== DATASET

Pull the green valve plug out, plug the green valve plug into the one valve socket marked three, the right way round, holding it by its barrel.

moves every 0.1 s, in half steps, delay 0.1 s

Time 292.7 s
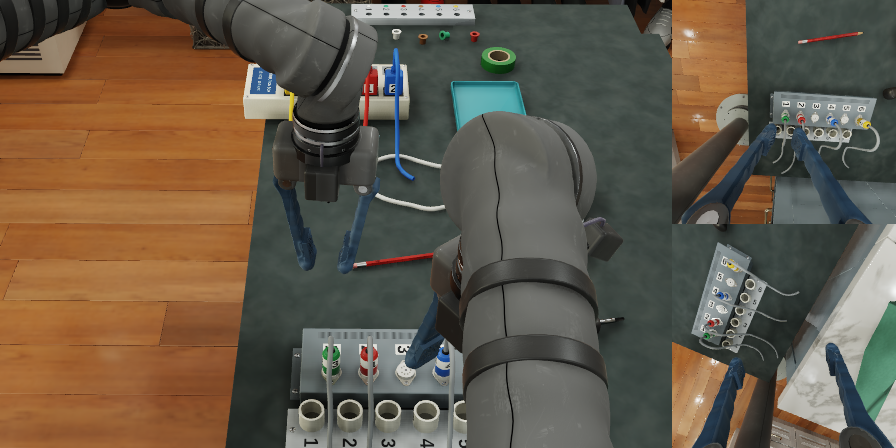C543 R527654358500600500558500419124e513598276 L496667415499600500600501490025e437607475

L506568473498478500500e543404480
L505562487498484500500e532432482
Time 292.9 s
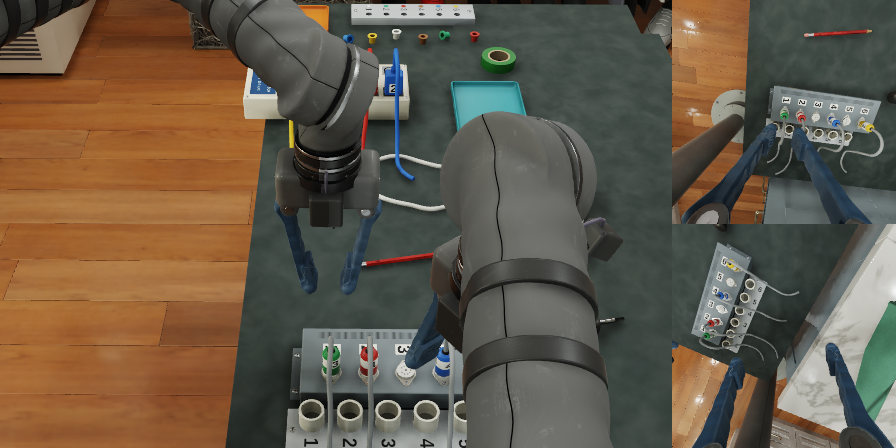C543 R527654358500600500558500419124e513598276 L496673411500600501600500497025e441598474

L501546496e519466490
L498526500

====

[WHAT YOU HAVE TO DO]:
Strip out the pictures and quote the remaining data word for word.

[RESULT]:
Pull the green valve plug out, plug the green valve plug into the one valve socket marked three, the right way round, holding it by its barrel.

moves every 0.1 s, in half steps, delay 0.1 s

Time 292.7 s
C543 R527654358500600500558500419124e513598276 L496667415499600500600501490025e437607475

L506568473498478500500e543404480
L505562487498484500500e532432482
Time 292.9 s
C543 R527654358500600500558500419124e513598276 L496673411500600501600500497025e441598474

L501546496e519466490
L498526500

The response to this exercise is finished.